The estimation of the smooth functions \({\text{S}}_{{\text{j}}}\) is carried out using splines, which are piecewise polynomial functions linked at points named knots. Generally, the smooth functions \({\text{S}}_{{\text{j}}}\) are defined as follows:

$$S_{j} \left( x \right) = \mathop \sum \limits_{i = 1}^{q} \beta_{ji} b_{ji} (x)$$
(3)

where \({\upbeta }_{{{\text{ji}}}}\) are unknown parameters and \({\text{b}}_{{{\text{ji}}}}\) are the spline basis functions.

4 Methodology

4.1 Regional models

In this study, we apply all combinations of the two DHR methods (CCA, ROI) in conjunction with the RE models (LLRM and GAM) presented in Sect. 3. The RE models are also considered with all stations (i.e. without defining any neighborhood). This result in six possible combinations for each dataset (STA and EXTD). Thus, the following regionalization approaches are evaluated (Fig. 1):

  • ALL/LLRM (STA and EXTD): LLRM used without neighborhoods (all stations) and with variables selected from the STA and the EXTD datasets using the backward stepwise procedure.

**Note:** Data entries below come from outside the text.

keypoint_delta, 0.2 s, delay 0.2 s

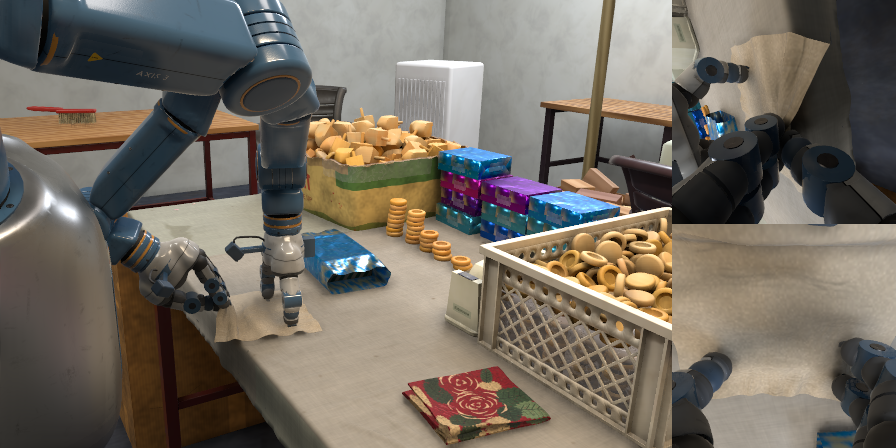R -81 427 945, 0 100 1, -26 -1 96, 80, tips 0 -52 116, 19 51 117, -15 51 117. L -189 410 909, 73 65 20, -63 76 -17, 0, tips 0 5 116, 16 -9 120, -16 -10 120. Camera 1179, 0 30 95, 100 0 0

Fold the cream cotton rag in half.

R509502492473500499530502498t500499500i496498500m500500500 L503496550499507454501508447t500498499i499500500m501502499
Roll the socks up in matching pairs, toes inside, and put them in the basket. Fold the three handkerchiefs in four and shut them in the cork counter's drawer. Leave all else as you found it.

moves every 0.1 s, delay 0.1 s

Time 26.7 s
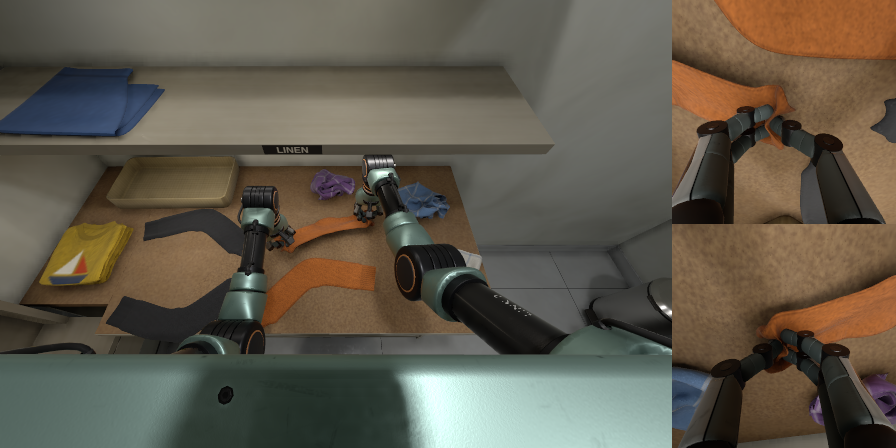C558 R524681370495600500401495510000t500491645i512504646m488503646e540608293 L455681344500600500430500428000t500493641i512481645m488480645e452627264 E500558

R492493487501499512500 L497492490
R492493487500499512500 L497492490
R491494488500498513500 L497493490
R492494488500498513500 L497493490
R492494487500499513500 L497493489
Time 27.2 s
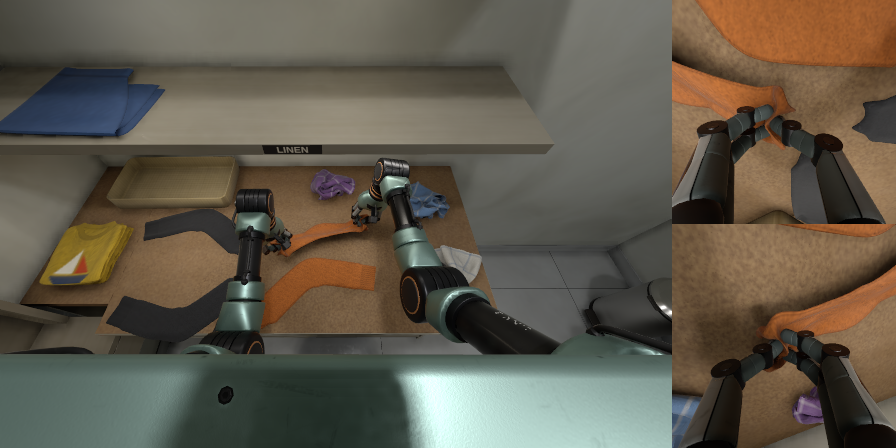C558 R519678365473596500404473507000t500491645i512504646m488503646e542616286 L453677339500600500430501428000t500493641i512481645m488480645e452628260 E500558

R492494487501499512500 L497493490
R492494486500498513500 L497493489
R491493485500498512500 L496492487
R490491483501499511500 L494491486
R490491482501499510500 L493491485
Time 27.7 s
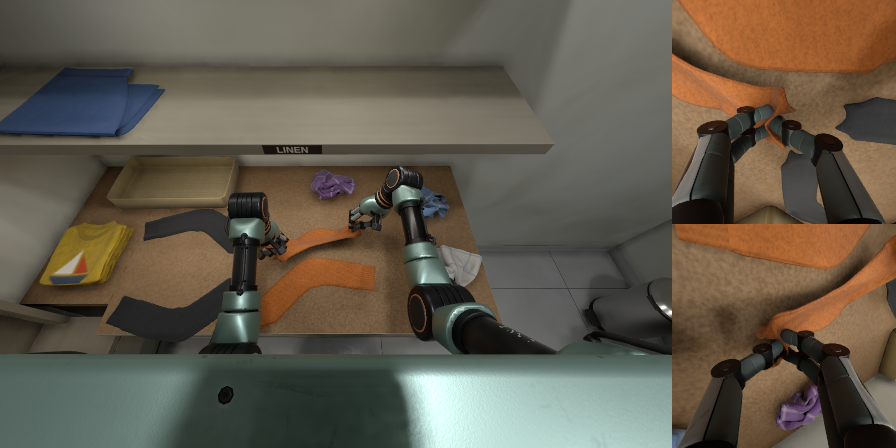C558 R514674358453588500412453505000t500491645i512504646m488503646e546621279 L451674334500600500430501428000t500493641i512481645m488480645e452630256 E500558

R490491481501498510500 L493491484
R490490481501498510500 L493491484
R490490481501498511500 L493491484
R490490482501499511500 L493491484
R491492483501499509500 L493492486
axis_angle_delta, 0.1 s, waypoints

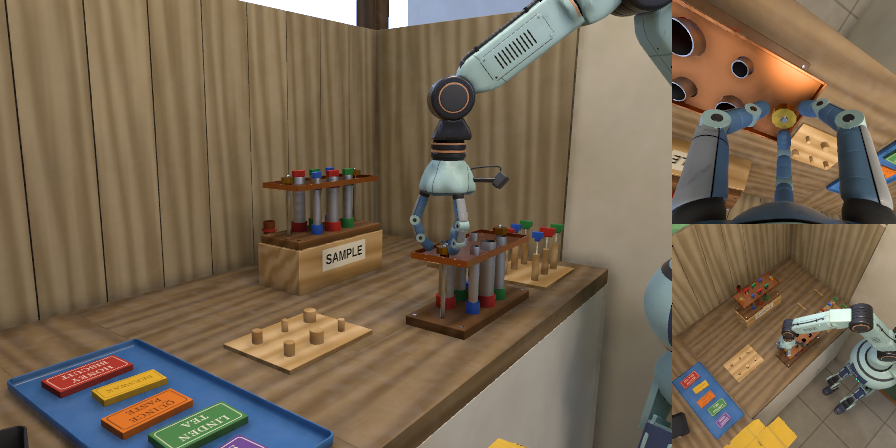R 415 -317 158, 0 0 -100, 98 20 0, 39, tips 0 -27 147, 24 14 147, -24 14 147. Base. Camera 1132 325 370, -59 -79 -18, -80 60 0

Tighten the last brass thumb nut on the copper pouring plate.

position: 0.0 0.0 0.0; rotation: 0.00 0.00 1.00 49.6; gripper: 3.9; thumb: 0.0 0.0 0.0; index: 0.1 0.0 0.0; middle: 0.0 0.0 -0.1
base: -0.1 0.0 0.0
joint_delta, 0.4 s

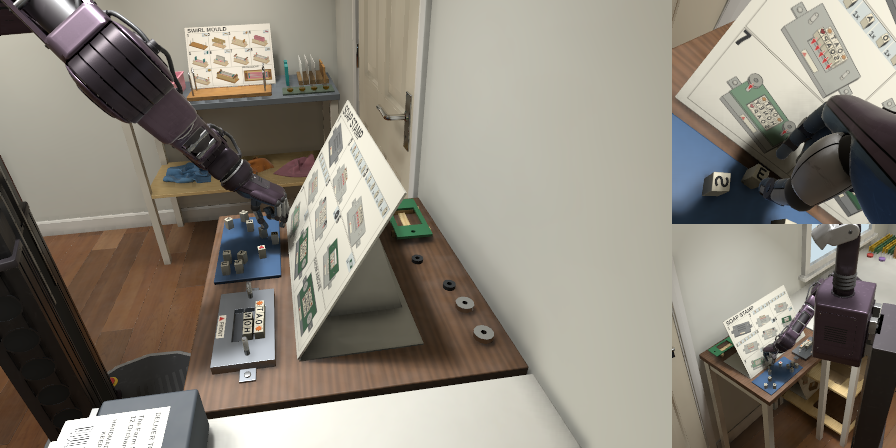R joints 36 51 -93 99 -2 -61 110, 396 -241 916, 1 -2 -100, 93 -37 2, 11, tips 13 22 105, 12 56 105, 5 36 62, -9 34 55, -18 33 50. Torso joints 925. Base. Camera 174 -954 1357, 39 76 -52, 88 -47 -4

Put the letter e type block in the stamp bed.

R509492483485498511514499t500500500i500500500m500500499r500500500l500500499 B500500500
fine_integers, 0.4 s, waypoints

  • ALL/GAM (STA and EXTD): GAM used without neighborhoods (all stations) and with variables selected from the STA and the EXTD datasets using the backward stepwise procedure.

  • CCA/LLRM (STA and EXTD): LLRM used with neighborhoods identified by the CCA method and with variables selected from the STA and the EXTD datasets using the backward stepwise procedure.

  • CCA/GAM (STA and EXTD): GAM used with neighborhoods identified by the CCA method and with variables selected from the STA and the EXTD datasets using the backward stepwise procedure.

  • ROI/LLRM (STA and EXTD): LLRM used with neighborhoods identified by the ROI method and with variables selected from the STA and the EXTD datasets using the backward stepwise procedure.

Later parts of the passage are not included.